Seven years ago, Paul Dillon, associate at Baird’s CMC, co-founded a small aid organisation: Two Coats. Two Coats is based out of Greystones, a little village parish just outside Dublin. The parishioners, through various donations, generate a fund that enables Two Coats to form direct relationships with small-scale overseas development projects. Since its inception, the parish organisation has grown rapidly over the last few years. Paul is now the operations director in pro bono capacity, running 14 projects around the world: three in South America and several throughout Africa and Asia.
One of Two Coats’ most major initiatives is in Nepal. “I have traveled to Nepal extensively, and have some very good friends there now. We’re extremely proud of the work we’ve done there,” says Paul. Essentially, Two Coats is focusing on three things in the country: outreach education, skills development, and basic healthcare. “Nepal is quite an impoverished country and has seen considerable political upheaval. A stable education system, particularly in remote regions, is the need of the hour. We’ve developed an outreach education programme in the Pokhara district. There are now 600 children attending classes, and about 14 full-time teachers. We provide the kids with schoolbooks, uniforms, teachers, and various other supplies,” explains Paul, with a smile. Inspired by Two Coats’ success with the first school, another district’s newly elected official contacted the organisation, requesting them to start a similar programme for the kids in his constituency. The programme began with 20 kids, and now has a 100.
The other project Paul is driving in Nepal is a skills development programme for 50 young women in the slums of Pokhara. The women are trained on practical skills, such as sewing and weaving. At the end of the training session, they each go home with a sewing machine. Says Paul, “The idea is to try and build up basic skills, build the capacity for these young people to generate a small income for themselves. Additionally, the programme has a hugely positive impact on their self-esteem.” Two Coats and the local authorities are in discussions about a proposed skills development centre for the region.
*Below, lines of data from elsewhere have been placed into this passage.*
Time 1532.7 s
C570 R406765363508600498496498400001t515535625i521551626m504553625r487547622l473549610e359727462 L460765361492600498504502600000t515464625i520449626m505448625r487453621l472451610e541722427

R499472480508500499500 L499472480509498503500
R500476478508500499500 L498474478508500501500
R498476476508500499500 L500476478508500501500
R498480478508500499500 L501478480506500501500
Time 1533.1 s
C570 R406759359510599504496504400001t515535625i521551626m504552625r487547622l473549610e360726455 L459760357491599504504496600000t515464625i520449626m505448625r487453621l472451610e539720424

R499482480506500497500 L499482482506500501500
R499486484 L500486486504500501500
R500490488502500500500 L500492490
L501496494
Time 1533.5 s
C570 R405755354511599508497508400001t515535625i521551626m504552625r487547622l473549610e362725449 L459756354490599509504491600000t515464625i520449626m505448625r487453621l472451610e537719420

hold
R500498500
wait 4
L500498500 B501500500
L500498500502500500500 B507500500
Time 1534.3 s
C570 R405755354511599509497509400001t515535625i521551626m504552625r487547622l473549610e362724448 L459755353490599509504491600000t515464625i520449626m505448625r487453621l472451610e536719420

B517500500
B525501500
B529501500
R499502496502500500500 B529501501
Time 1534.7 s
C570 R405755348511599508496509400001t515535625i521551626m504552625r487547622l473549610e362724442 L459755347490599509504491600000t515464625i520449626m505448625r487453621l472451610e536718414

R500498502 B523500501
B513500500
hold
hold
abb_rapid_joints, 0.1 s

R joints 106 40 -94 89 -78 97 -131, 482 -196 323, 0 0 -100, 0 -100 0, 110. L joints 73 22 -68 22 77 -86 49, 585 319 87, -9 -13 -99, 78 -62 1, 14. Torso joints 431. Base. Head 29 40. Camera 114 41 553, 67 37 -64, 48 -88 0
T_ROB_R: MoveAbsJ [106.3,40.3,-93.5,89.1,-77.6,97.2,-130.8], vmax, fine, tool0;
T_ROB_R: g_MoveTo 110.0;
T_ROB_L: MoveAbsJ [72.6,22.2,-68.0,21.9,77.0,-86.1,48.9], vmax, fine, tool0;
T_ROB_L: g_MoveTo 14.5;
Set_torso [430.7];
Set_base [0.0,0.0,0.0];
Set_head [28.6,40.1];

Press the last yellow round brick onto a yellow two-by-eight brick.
This particular area also had no access to healthcare services, as Two Coats soon discovered while working on the education initiatives. “We decided that to begin with, we’d get a qualified nurse and basic pharmaceutical care for young mothers and babies. We ran it for a year,” says Paul, “hoping someone would notice and step in to support us. Last year, someone finally did. An organisation that specialises in providing healthcare in such regions approached us – they were interested in building a clinic for the community. So we collaborated with them and built a clinic, which now runs immunisation programmes, provides some essential health services, and does all kinds of other things.”
More and more local communities around the world are getting together and trying to implement such initiatives. Paul has been invited by various other local groups around the world, asking how Two Coats does the work it does. Paul elaborates, “An important skill I bring to the table is an international understanding of communications, public affairs, and strategy. If you can bring these elements to communities, it like turning a light on – they can gather round it and build its own momentum. They can learn and develop their own skills and begin to take on initiatives themselves. I think people get very tired of simply providing funding and resources – they hardly ever know what the end results are. Communities are more interested in building relationships, in doing things that really matter, and in bringing about long-term change.”
Working on projects in some of the most turbulent and poverty-stricken regions of the world brings its own set of peculiar circumstances and challenges. There is the need to bring about a clear understanding of why the organisation is doing what it is doing. According to Paul, this is imperative for any project to really take off. “If people feel you have another agenda, they’re going to be skeptical and resentful. If however, there’s a clear understanding that this is a response to a community need and has no other purpose than to meet that, then people become truly convinced about the project and its integrity. It helps immensely if the community itself is broadly supportive – which they usually are since our programmes benefit their children,” says Paul.
Of course, there are other challenges as well: logistical difficulties owing to the remoteness of many project areas, funding shortages, lack of awareness, government red tape, and so on. Says Paul, “There are days when it looks like nothing is working and days when it looks like everything is working. Any project like this involves a great deal of patience and an awful lot of talking so that everyone involved understands each other.”